The corporate executives of 23 and Me can shrug their shoulders and say
Hey we did not sell anyone's personal data, we just created a very good algorithm using anonymous data for predicting risk and we sold that.

  • We already know that the big social media giants have no qualms with selling our data to the highest bidder.
  •  Given a sufficiently appealing honey pot, the lawyers of health insurance companies and hospital conglomerates will find a way around the genetic discrimination laws.

 That's how you'll be none-consensually genetically profiled and you won't even get all that useful personal genotyping data that actually helps you!

I'm really not sure what to do about this or how to prevent it. I'm still planning on getting genotyped by 23 and Me although if a more ethical company that is explicitly against this sort of thing enters the market to compete with them, I'd much rather send them my spit and money so I can figure out what genetic black swans are in my future that I should prepare for.

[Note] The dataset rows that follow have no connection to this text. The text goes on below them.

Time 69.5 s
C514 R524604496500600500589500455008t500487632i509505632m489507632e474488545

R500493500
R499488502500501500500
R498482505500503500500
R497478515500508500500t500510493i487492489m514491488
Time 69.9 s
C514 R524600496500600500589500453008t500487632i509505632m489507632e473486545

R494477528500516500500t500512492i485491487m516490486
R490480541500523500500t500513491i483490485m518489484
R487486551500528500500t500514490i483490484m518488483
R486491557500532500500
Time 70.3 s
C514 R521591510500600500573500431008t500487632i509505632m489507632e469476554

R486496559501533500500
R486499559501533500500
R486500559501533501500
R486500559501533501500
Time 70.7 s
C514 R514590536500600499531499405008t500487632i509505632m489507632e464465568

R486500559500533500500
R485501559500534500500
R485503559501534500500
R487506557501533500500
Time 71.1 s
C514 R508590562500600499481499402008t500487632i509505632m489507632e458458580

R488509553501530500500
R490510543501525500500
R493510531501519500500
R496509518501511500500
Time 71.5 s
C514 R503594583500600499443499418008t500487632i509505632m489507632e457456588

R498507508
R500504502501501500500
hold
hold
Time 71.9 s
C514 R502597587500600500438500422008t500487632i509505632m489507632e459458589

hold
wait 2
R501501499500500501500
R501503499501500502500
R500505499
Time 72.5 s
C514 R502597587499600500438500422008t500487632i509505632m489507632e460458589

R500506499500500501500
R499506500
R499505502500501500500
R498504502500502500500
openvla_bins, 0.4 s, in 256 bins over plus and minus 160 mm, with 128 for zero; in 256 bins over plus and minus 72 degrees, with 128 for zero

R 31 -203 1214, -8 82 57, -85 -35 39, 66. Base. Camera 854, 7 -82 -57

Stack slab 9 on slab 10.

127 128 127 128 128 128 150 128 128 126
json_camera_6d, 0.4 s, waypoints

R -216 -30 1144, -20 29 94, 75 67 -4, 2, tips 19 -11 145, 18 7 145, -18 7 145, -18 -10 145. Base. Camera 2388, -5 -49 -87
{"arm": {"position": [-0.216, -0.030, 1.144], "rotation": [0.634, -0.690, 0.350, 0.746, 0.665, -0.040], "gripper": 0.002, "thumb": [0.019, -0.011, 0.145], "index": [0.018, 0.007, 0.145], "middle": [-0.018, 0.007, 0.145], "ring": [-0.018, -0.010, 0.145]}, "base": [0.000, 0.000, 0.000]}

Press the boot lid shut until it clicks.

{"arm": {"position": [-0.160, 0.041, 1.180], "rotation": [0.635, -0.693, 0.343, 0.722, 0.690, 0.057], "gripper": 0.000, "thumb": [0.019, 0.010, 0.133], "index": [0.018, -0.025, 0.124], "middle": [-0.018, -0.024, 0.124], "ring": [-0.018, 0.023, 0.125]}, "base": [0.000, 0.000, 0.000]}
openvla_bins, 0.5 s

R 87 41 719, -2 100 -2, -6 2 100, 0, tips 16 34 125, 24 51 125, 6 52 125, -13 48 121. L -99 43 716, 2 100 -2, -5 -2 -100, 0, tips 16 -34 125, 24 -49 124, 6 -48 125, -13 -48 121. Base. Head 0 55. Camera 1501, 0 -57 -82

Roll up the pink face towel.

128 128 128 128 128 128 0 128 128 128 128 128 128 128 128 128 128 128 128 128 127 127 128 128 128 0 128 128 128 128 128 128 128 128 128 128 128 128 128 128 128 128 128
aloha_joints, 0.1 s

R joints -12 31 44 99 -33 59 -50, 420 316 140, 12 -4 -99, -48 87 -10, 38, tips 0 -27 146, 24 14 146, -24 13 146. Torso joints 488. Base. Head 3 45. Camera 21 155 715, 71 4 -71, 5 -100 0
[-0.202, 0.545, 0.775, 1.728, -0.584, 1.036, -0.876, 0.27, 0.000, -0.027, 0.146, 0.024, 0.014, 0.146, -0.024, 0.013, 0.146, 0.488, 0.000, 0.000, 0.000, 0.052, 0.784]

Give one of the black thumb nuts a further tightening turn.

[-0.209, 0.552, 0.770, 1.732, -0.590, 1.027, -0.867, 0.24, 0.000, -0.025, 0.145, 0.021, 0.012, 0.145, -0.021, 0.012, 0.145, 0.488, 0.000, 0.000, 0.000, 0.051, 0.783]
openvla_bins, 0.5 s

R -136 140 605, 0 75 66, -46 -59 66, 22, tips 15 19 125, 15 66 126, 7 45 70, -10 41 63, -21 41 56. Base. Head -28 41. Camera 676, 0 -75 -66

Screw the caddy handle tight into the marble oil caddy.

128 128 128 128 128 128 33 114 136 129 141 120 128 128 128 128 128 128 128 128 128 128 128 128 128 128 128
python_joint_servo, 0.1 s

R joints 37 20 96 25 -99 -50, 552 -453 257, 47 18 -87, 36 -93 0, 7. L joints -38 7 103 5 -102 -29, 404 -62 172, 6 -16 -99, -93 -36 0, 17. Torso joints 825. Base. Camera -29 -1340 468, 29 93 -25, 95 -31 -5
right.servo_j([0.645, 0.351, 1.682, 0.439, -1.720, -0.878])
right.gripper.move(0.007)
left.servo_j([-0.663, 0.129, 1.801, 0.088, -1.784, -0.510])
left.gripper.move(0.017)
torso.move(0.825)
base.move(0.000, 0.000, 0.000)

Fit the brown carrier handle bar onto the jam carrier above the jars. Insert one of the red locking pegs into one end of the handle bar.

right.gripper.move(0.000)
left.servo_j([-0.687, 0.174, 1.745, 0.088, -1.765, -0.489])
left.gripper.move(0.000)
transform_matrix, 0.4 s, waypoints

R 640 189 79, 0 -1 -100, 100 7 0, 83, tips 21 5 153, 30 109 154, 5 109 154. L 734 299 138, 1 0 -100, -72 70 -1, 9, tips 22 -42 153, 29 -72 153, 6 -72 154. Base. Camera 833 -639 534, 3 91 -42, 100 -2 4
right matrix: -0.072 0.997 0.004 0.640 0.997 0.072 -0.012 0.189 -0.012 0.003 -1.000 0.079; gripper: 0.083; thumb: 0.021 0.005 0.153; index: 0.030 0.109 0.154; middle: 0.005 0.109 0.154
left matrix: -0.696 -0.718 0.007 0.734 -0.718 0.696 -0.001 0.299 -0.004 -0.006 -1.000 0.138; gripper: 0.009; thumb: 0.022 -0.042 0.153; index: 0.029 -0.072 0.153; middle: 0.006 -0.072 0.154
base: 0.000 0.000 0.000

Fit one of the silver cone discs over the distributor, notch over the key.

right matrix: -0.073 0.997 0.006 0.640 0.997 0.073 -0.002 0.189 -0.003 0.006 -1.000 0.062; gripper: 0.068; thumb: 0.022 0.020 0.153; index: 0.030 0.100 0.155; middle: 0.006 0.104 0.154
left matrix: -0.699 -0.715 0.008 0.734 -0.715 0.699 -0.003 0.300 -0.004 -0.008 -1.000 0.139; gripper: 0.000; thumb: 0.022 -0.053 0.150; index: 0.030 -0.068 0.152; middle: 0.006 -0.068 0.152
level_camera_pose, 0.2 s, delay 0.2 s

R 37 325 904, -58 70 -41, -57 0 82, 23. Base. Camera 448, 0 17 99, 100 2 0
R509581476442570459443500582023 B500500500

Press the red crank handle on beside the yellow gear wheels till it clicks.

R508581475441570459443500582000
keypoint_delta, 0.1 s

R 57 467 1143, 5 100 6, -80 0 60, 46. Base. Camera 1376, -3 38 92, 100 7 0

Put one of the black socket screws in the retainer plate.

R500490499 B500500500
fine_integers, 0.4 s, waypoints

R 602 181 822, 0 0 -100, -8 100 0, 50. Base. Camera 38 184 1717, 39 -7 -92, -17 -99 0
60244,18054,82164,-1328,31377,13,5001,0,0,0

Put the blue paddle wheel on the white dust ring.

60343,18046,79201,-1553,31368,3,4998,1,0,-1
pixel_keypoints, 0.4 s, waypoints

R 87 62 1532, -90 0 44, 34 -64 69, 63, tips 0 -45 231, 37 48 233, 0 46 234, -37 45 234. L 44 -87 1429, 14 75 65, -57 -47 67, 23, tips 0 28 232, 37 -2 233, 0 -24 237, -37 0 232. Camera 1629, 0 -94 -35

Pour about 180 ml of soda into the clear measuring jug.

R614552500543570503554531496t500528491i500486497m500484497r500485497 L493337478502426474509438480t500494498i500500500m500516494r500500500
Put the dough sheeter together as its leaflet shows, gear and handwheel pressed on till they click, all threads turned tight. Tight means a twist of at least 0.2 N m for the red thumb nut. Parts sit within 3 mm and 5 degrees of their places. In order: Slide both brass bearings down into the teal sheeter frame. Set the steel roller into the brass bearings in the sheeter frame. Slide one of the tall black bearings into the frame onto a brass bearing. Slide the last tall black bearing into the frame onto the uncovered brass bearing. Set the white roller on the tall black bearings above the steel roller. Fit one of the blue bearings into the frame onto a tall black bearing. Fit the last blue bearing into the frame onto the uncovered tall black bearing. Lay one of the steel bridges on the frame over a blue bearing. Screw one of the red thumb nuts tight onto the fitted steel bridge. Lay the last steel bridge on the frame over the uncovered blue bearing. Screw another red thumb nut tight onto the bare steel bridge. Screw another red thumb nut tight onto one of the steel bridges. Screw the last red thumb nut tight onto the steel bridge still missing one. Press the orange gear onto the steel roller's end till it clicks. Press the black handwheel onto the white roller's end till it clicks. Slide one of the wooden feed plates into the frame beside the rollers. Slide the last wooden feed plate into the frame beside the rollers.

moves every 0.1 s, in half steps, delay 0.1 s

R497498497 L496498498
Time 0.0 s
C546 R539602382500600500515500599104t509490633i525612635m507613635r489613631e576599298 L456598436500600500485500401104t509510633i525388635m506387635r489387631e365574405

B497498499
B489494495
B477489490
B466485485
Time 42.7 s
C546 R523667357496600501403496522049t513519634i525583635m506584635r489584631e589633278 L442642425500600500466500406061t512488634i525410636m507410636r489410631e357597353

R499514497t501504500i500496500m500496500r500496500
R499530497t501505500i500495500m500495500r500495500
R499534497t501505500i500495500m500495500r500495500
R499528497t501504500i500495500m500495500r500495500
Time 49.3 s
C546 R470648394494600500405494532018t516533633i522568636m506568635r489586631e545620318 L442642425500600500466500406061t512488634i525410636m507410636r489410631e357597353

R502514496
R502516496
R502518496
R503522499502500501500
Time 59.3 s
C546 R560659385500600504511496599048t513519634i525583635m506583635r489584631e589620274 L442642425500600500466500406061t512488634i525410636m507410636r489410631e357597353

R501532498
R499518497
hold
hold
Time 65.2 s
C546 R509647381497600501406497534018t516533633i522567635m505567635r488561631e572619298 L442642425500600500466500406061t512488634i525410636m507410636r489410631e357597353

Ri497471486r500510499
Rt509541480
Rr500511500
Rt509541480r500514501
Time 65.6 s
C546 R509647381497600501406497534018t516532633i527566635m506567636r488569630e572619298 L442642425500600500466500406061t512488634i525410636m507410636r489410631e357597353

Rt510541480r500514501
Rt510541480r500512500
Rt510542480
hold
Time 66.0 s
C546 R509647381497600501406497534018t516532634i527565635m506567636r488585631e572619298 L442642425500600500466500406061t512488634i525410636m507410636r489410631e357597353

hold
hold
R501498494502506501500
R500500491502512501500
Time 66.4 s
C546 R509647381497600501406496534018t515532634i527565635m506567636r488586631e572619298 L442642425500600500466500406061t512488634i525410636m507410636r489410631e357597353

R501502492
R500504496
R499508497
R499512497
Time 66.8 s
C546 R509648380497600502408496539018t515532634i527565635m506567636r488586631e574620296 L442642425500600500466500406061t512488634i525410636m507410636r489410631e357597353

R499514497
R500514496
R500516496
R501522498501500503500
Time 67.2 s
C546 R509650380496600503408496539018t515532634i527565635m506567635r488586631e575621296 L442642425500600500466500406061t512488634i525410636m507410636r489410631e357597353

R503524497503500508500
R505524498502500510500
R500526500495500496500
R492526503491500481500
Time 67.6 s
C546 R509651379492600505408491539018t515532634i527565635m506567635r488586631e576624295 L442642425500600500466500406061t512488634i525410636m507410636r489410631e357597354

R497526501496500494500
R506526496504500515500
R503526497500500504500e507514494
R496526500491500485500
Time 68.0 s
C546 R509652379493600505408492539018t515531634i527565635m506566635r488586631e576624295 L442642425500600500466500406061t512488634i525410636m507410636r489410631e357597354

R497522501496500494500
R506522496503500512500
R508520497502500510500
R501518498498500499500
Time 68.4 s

I guess the best advice is to...

Take control of your health and genetic destiny before the powers that be do!

Check out this philosophical video about why...

Mitochondria are to genes what free will is to predetermination.

Ultimately...

If you wait too long or expect to be taken care of, you'll become just one of many millions of patient ID numbers to be processed as profitably as possibly. You can anticipate a bleak future being maintained in very mediocre health by an utterly uncaring (or totally automated) bureaucracy.

 

What do you think...

Am I being to conspiratorial here? Is this something we should be worried about?